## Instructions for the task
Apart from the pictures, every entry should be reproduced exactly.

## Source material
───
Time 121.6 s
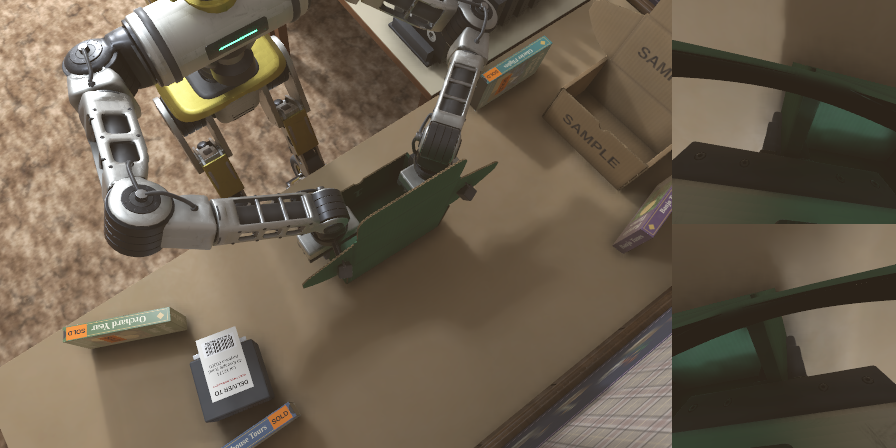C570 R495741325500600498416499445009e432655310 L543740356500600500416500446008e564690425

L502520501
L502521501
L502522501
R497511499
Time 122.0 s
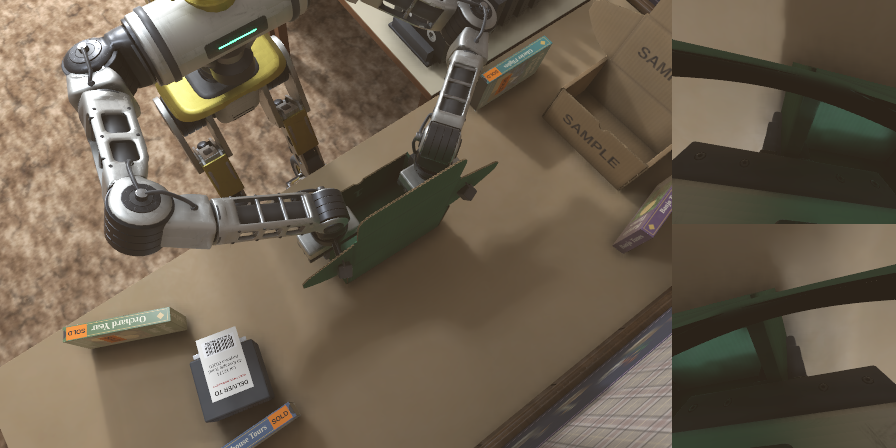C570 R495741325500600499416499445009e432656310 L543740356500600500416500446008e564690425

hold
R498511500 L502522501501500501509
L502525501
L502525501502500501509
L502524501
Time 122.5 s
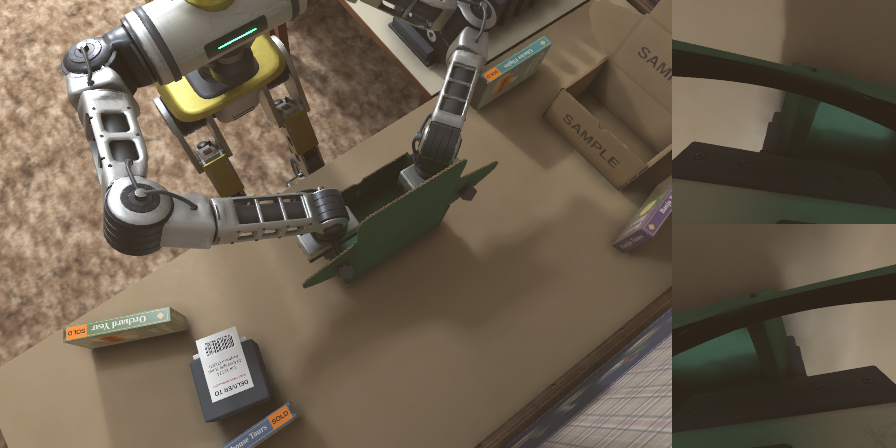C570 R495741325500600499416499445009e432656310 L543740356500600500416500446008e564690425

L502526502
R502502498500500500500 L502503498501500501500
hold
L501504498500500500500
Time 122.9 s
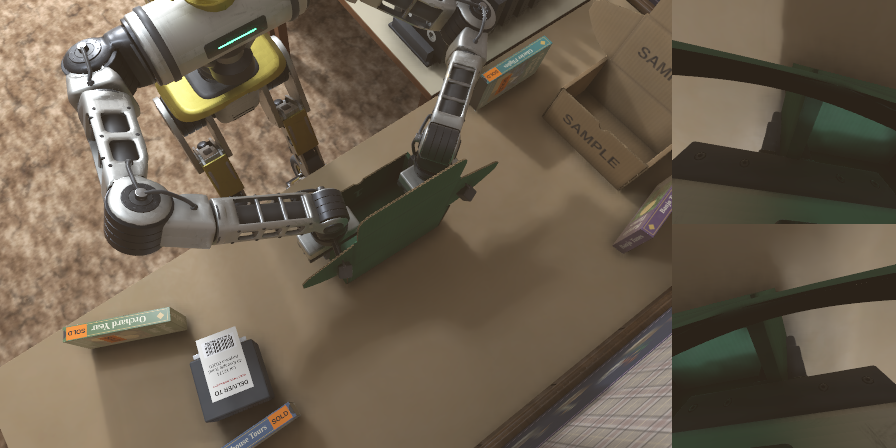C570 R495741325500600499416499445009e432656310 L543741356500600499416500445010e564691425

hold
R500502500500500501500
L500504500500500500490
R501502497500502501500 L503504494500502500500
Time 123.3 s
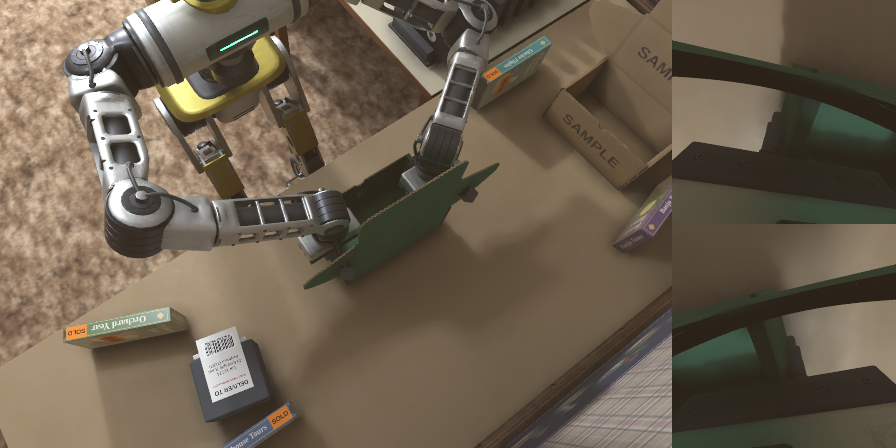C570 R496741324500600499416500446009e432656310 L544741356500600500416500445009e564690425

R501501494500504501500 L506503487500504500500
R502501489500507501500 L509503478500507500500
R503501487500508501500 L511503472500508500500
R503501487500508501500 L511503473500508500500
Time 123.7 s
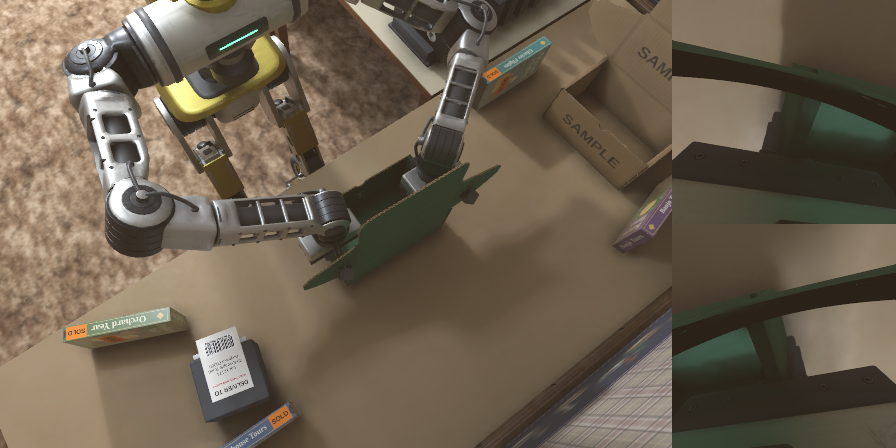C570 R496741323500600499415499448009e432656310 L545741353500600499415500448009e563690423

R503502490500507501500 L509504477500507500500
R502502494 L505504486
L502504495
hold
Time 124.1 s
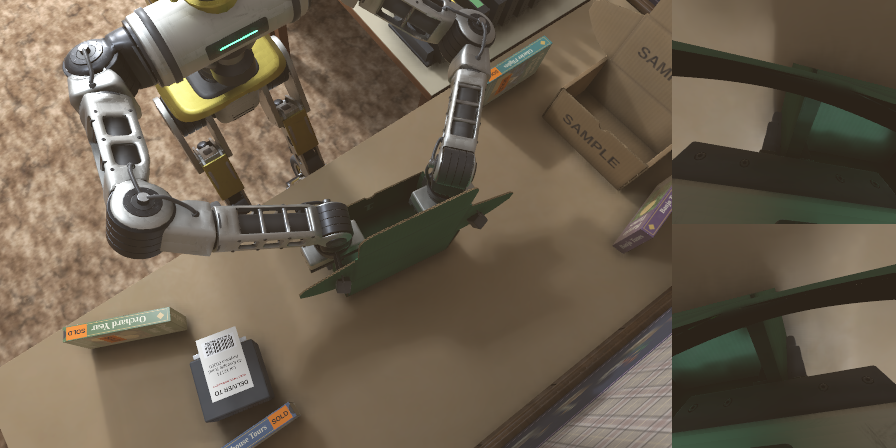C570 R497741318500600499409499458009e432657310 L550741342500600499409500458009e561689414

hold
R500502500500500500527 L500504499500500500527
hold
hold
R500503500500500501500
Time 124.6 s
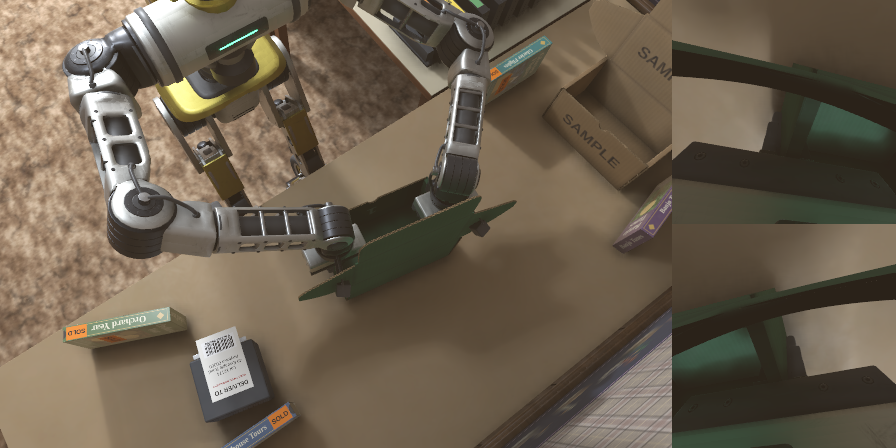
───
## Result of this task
Time 121.6 s
C570 R495741325500600498416499445009e432655310 L543740356500600500416500446008e564690425

L502520501
L502521501
L502522501
R497511499
Time 122.0 s
C570 R495741325500600499416499445009e432656310 L543740356500600500416500446008e564690425

hold
R498511500 L502522501501500501509
L502525501
L502525501502500501509
L502524501
Time 122.5 s
C570 R495741325500600499416499445009e432656310 L543740356500600500416500446008e564690425

L502526502
R502502498500500500500 L502503498501500501500
hold
L501504498500500500500
Time 122.9 s
C570 R495741325500600499416499445009e432656310 L543741356500600499416500445010e564691425

hold
R500502500500500501500
L500504500500500500490
R501502497500502501500 L503504494500502500500
Time 123.3 s
C570 R496741324500600499416500446009e432656310 L544741356500600500416500445009e564690425

R501501494500504501500 L506503487500504500500
R502501489500507501500 L509503478500507500500
R503501487500508501500 L511503472500508500500
R503501487500508501500 L511503473500508500500
Time 123.7 s
C570 R496741323500600499415499448009e432656310 L545741353500600499415500448009e563690423

R503502490500507501500 L509504477500507500500
R502502494 L505504486
L502504495
hold
Time 124.1 s
C570 R497741318500600499409499458009e432657310 L550741342500600499409500458009e561689414

hold
R500502500500500500527 L500504499500500500527
hold
hold
R500503500500500501500
Time 124.6 s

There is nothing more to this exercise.